Dari Gagasan ke Visi Besar: Langkah Menuju Kepemimpinan

Percakapan pada hari itu menjadi lebih menarik ketika kami mulai membahas bagaimana konsep ini bisa dieksekusi dalam skala yang lebih besar. Saya bisa merasakan bahwa Pak Melki memiliki visi yang jauh ke depan, tidak hanya sebagai anggota DPR RI pada saat itu, tetapi sebagai seseorang yang ingin benar-benar membuat perubahan nyata untuk NTT.

“NTT harus bangkit, bukan hanya jadi daerah yang dikenal karena pariwisatanya saja, tetapi juga karena manusianya yang unggul. Kalau kita bisa membangun sinergi antara pemerintah, masyarakat lokal, dan diaspora, NTT bisa menjadi salah satu daerah paling maju di Indonesia Timur,” tegasnya.

Dan hari ini, gagasan besar itu bukan lagi sekadar wacana.
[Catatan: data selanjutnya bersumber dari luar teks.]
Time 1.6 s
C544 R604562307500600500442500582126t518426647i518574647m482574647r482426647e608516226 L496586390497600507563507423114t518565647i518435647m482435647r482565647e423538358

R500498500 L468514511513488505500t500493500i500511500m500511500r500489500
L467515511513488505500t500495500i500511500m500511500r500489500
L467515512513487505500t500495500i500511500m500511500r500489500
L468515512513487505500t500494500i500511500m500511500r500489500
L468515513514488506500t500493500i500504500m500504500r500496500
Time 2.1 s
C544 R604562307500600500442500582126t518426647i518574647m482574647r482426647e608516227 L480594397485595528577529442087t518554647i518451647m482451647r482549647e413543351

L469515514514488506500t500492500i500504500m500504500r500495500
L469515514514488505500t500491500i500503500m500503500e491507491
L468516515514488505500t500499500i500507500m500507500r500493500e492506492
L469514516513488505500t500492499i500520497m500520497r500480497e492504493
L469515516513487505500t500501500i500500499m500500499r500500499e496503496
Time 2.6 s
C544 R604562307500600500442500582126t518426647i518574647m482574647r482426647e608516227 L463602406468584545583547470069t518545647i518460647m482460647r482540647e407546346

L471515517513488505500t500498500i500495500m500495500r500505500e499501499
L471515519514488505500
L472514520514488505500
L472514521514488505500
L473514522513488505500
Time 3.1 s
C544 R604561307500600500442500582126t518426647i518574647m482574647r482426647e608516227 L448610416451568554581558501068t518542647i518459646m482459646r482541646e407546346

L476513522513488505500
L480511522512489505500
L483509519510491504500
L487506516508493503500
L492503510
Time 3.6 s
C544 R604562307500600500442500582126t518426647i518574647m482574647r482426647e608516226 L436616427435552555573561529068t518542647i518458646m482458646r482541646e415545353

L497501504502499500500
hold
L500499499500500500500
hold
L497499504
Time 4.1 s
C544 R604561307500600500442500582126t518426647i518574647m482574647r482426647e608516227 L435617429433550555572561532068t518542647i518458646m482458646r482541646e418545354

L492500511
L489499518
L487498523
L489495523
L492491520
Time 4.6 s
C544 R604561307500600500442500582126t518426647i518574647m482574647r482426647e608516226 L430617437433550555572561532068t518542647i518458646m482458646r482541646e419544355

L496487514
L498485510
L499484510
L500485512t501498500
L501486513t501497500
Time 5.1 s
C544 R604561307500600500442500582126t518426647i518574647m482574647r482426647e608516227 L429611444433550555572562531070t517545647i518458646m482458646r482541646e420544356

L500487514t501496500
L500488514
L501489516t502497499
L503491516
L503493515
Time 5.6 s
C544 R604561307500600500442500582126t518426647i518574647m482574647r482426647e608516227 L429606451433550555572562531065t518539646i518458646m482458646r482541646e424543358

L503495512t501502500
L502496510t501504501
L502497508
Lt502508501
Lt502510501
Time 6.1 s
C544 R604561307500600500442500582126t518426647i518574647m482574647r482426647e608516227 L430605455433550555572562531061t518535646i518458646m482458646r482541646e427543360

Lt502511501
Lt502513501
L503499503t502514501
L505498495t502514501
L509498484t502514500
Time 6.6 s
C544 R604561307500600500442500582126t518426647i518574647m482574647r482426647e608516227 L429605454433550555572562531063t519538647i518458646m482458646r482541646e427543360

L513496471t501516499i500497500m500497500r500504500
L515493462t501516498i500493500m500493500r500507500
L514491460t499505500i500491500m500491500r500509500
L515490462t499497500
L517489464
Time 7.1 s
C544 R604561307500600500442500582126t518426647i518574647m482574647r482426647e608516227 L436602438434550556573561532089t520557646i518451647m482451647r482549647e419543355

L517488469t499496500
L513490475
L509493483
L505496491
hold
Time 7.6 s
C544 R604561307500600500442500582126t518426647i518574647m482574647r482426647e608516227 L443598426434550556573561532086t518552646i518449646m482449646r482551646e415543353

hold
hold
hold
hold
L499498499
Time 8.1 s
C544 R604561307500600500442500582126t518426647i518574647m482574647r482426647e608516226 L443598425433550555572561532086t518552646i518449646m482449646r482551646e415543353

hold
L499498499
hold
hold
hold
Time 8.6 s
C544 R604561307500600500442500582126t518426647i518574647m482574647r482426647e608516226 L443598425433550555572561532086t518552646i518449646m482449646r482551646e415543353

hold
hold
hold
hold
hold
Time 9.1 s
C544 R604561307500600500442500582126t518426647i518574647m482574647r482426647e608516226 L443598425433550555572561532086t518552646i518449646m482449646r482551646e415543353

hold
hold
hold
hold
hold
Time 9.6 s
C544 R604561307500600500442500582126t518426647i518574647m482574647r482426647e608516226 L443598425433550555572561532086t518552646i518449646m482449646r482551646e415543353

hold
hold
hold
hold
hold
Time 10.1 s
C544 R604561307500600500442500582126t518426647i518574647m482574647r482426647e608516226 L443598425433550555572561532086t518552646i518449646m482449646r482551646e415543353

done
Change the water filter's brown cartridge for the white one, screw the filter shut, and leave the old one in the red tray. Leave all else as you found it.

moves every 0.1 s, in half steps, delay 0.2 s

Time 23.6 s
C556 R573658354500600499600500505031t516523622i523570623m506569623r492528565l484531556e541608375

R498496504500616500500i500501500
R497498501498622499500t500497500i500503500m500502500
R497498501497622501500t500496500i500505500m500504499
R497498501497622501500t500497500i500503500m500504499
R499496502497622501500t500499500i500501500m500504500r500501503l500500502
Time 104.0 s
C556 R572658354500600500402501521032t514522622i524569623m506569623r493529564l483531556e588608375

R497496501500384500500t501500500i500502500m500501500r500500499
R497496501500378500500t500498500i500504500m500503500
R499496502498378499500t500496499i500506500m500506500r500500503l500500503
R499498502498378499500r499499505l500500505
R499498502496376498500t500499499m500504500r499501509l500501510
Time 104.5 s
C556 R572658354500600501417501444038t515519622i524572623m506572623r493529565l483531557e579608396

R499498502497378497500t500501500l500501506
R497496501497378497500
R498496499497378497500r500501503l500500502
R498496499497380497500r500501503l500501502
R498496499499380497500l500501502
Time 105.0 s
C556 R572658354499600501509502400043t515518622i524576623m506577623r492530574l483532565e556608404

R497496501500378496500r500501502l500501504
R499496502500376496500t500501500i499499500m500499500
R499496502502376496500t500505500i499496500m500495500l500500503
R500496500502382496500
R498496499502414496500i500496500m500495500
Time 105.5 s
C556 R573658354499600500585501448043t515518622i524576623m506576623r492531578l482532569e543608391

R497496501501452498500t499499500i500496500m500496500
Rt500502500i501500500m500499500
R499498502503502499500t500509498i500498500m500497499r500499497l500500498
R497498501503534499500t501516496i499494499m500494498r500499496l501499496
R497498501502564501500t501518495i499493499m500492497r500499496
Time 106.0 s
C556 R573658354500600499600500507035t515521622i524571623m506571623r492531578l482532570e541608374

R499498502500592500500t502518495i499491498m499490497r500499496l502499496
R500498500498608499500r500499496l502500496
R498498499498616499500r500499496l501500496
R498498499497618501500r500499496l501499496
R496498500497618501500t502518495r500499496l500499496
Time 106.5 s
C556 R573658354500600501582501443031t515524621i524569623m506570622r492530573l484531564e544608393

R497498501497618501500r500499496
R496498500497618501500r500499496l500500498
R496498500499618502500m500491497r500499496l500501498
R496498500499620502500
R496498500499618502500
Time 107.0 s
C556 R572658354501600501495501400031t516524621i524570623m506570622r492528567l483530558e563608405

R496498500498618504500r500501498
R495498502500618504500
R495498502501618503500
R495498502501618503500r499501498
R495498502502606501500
Masyarakat telah memberikan mandat dan kepercayaannya kepada Pak Melki Laka Lena untuk memimpin NTT sebagai gubernur selama lima tahun ke depan.

Terpilihnya Beliau bukan hanya sebuah kemenangan politik, tetapi juga sebuah tanda bahwa masyarakat NTT menginginkan perubahan yang nyata. Visi yang dulu hadir dalam diskusi kini menjadi program kerja yang akan membawa NTT ke level yang lebih maju dan mandiri.

Sebagai gubernur, Pak Melki membawa misi besar untuk membangun NTT berbasis kolaborasi, inovasi, dan pemberdayaan masyarakat. Program-programnya mengutamakan:
🔹 Pendidikan dan kesehatan yang merata
🔹 Pengembangan ekonomi kreatif berbasis budaya dan pariwisata
🔹 Membangun infrastruktur yang mendukung konektivitas antarwilayah
🔹 Mendorong investasi dan keterlibatan diaspora dalam pembangunan

Ini bukan sekadar janji, tetapi sebuah komitmen nyata untuk membawa NTT keluar dari ketertinggalan dan menjadi daerah yang berkembang pesat.


Kesimpulan: Sebuah Gerakan, Bukan Sekadar Wacana

Saya meninggalkan pertemuan itu dengan sebuah kesadaran baru—bahwa membangun daerah bukan hanya tugas pemerintah, melainkan tanggung jawab kita bersama.

Pak Melki Laka Lena tidak hanya berbicara soal program atau janji politik, tetapi tentang sebuah gerakan besar yang melibatkan seluruh elemen masyarakat.

Saya pun mulai membayangkan, bagaimana jika setiap anak muda NTT yang kini merantau, kembali berkontribusi—membantu satu desa, satu sekolah, atau satu komunitas? Bagaimana jika investor dan pengusaha dari NTT yang sudah sukses, mulai menanamkan modalnya di tanah kelahiran?

Maka, NTT bukan lagi daerah yang hanya dikenal karena keindahan alamnya, tetapi juga karena inovasi dan kemajuan manusianya.

Saya percaya, perjalanan menuju perubahan besar ini baru saja dimulai. Dan siapa tahu, dalam beberapa tahun ke depan, kita akan melihat NTT yang benar-benar bangkit, bukan hanya karena kebijakan pemerintah, tetapi karena gerakan bersama yang kita mulai hari ini.

Membangun NTT bukanlah tugas satu orang, melainkan tugas kita semua.


Apa yang Bisa Kita Lakukan?
1️⃣ Jika kamu seorang diaspora NTT, mulai pikirkan bagaimana bisa kembali berkontribusi, entah melalui mentoring, investasi, atau berbagi ilmu.
2️⃣ Jika kamu masih di NTT, jadilah bagian dari perubahan—berinovasi, berpikir maju, dan bangun komunitas yang produktif.
3️⃣ Sebarkan semangat ini! Mari kita bangun NTT bersama-sama, bukan hanya dengan wacana, tetapi dengan aksi nyata!